Kısa bir değerlendirmenin ve ertesi gün yenmesi muhtemelen kebapların sohbeti, yemiş kadar ağırlık yapıyor herhalde ki, artık bize kuş tüyü yatak gelen yerlerimizde son gün yorgunluğuyla güzel bir uyku çekiyoruz ortalığı biraz topladıktan sonra. Önceki günün sonunda aşağıdaki malzemelere zaten bir çeki düzen verdiğimiz için sabah tek seferde çadırları toplayıp, her şeyi sırtlanıp aşağıya iniyoruz. Ulvi de erkenden geliyor, hızlıca aşağıya devam ediyoruz. Aşağıda erken inmenin getirdiği birtakım plan değişiklikleri ve bilet ayarlamaları Salim Abi’nin evinde planlanırken kararıp çirkinleşmiş yüzler biraz daha gülüyor ama bu halet-i ruhiye “biraz daha kalsa mıydık ki ya hu...” soru işaretlerini herkesin kendi başına yaşamasına engel değil.

Şehre tahmin edilenden erken iniş, günü geçirmek için sağda solda gazoz içmekten Niğde’nin tek dişi kalmış sahafını gezmeye kadar çeşitli aktivitelere imkan veriyor.

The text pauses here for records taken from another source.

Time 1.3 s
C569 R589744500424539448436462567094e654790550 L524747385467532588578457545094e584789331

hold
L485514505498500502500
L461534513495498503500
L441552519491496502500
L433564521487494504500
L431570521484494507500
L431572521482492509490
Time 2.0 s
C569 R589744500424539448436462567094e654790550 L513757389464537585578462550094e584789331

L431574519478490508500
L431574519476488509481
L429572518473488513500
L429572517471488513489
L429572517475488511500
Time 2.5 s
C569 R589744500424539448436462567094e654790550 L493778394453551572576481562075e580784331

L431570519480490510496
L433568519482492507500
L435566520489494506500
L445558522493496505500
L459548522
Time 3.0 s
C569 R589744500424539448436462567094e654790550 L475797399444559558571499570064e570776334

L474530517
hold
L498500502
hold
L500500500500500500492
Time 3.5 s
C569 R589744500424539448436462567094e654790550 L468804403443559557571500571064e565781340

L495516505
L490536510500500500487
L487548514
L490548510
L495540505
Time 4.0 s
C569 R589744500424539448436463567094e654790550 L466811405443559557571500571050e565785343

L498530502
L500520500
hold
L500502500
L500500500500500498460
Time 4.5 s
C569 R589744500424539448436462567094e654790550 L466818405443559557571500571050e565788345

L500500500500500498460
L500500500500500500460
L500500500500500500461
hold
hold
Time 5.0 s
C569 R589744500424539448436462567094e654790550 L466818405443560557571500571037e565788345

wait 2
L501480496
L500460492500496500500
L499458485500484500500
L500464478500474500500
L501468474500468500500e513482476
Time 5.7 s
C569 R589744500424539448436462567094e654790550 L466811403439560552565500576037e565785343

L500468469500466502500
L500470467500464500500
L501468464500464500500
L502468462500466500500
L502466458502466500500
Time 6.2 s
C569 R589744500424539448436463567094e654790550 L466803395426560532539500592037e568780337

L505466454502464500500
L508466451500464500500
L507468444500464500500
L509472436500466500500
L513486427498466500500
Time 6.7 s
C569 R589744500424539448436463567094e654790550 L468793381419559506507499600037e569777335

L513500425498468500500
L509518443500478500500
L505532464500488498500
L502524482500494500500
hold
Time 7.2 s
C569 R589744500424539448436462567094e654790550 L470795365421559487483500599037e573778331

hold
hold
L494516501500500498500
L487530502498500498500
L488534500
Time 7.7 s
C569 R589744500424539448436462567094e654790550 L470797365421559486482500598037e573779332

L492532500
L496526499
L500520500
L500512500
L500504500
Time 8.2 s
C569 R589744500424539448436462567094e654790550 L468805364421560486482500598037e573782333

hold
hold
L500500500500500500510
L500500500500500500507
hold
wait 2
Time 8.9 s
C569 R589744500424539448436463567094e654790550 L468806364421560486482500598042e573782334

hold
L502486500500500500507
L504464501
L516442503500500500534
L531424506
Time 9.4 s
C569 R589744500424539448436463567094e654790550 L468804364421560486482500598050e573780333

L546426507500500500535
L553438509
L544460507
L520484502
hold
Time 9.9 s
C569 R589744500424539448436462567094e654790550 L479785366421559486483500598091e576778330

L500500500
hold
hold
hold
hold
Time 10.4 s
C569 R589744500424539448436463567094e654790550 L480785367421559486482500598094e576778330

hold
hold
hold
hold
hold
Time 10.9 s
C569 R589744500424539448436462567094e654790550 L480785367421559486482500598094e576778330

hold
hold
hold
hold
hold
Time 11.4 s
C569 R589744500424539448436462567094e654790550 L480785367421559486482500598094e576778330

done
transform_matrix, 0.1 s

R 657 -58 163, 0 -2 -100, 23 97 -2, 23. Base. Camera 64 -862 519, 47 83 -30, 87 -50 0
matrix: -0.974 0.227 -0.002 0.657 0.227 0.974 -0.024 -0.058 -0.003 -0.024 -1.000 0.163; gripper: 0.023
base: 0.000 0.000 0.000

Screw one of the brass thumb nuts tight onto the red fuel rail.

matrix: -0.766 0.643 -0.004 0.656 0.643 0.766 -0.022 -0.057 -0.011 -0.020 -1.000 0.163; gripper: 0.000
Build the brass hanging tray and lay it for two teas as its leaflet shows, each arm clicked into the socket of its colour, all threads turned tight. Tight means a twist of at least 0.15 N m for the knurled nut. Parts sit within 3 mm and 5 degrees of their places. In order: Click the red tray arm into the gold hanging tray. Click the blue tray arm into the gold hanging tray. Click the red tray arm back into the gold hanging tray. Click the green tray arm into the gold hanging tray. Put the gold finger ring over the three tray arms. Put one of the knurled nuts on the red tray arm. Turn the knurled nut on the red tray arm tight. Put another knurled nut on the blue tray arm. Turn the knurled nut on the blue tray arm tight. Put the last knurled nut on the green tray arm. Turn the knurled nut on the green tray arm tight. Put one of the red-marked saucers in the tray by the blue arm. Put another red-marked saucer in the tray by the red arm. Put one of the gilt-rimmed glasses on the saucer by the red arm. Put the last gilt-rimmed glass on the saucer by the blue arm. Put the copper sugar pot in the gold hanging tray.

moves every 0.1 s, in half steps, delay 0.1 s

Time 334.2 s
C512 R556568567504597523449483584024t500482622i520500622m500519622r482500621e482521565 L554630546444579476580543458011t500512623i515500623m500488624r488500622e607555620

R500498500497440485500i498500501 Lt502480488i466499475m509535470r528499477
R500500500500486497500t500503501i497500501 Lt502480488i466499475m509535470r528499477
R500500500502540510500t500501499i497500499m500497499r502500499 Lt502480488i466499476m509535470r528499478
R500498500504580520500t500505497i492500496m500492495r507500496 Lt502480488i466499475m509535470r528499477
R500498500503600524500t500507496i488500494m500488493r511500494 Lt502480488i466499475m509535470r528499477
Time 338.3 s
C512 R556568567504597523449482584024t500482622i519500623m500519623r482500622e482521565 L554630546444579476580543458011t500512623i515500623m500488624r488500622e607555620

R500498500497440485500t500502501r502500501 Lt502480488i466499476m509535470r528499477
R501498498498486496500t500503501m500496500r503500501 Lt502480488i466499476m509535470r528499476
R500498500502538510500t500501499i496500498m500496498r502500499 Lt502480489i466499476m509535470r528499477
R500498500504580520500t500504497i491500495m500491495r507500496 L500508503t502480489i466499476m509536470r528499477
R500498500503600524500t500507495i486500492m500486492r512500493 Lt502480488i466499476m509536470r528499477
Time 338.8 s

Önce az dozda insan alıyoruz Niğde’de ki, bu kadar günlük yalnızlıktan sonra İstanbul’da “overdoze” olup insandan zehirlenmeyelim.

Çeşitli kilolar verilmiş, bir hedef gerçekleştirilmiş, birtakım rotalar açılmış, fena tırmanılmamış ama meşum otobüste kafalar arkaya doğru yaslandığında yine aynı eskilerden gelen bir soru dönüp duruyor beynin kıvrımlarında: dağlar biz insanlara biraz gereksiz bir lütuf mu acaba?

Bu tırmanışın gerçekleşmesinde emekleri yadsınamaz İTÜDAK’a ve bizi yetiştirenlere, TDF’ye, Kartal Dağcılık ve Doğa Sporları Kulübü’ne, Boulderhane’ye, Salim ve Ulvi Üçer’e, kendisini hiçbir rotanın bir yerinde hazine olmadığına bir türlü inandıramadığımız çoban abimize, arada küfür edip etmediklerini pek çıkaramamış olsak da Çömçegöl’de kamp fikrini aklımıza ilk sokan, kadim halklardan olan Yörükler’e, barbunya konservelerine, zirve jelibonlarına, Martin Eden’a ve Tolkien’e ve daha da aklımıza gelmeyen herkese, her şeye teşekkürü borç biliriz.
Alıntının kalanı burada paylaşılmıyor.